P.S:I am looking for a hint and not the whole solution.
BdMO 2012 nationals secondary:
The vertices of a right triangle $ABC$ inscribed in a circle divide the circumference into three arcs. The
right angle is at $A$, so that the opposite arc BC is a semicircle while arc $AB$ and arc $AC$ are
supplementary. To each of the three arcs, we draw a tangent such that its point of tangency is the
midpoint of that portion of the tangent intercepted by the extended lines $AB$ and $AC$. More precisely, the
point $D$ on arc $BC$ is the midpoint of the segment joining the points $D'$ and $D''$ where the tangent at $D$
intersects the extended lines $AB$ and $AC$. Similarly for $E$ on arc $AC$ and $F$ on arc $AB$. Prove that triangle
$DEF$ is equilateral.
I have tried angle chasing,POP,forming pedal triangles,looking for cyclic quadrilaterals etc..A prod in the correct direction will be appreciated.
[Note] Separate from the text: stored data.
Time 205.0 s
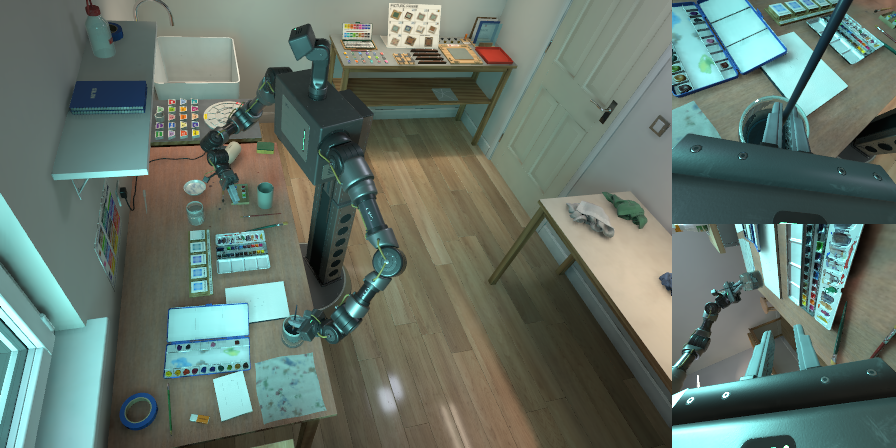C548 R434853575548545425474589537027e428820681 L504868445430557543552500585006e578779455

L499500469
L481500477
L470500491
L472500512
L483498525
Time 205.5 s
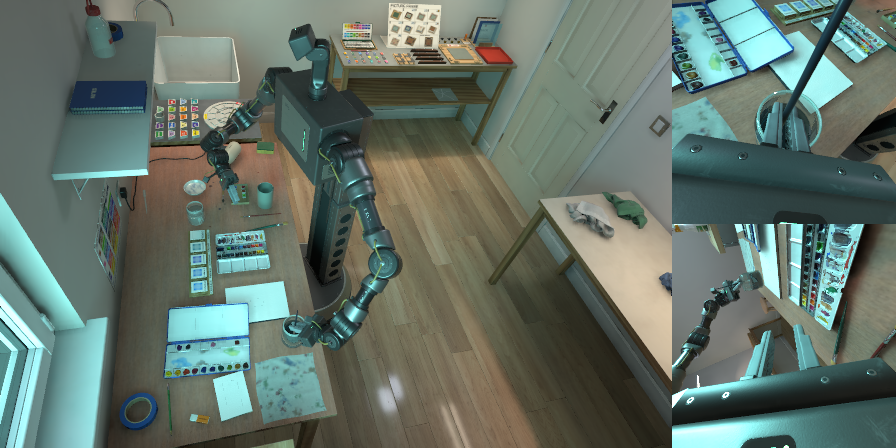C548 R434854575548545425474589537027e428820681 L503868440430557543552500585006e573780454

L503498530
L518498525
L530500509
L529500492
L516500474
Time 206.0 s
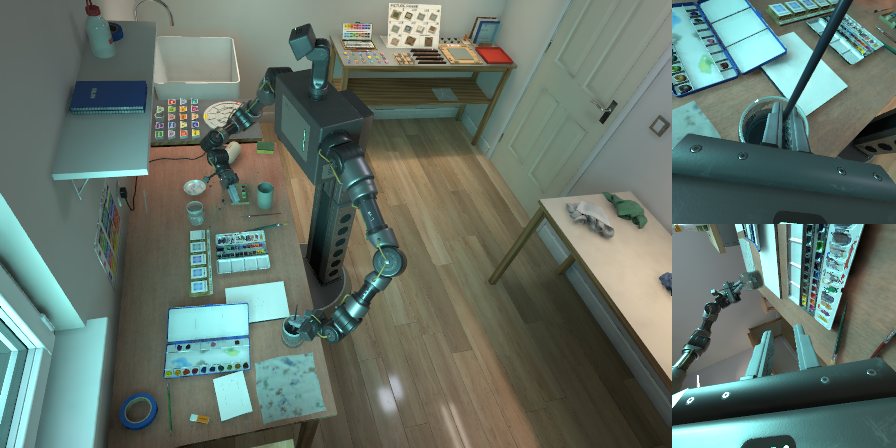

NOTE:If possible,please use an elementary approach to the problem.This contest usually emphasizes on Euclidean geometry so there must be a solution using Euclidean geometry.
Best Answer
Per light of @Blue's last comment, here's a (very brief) solution:
Since $E$ is the midpoint of $E'E''$ and $\angle A=90^\circ$, $\triangle AEE'$ is isosceles at $E$. It follows that $\angle AEE''=2 \angle EAE'$, equivalently $E$ trisects the small arc $AC$.
Similarly, $F$ trisects the small arc $AB$ and $D$ trisects the large arc $AC$ (and $AB$).
That would show $\triangle DEF$ is equilateral.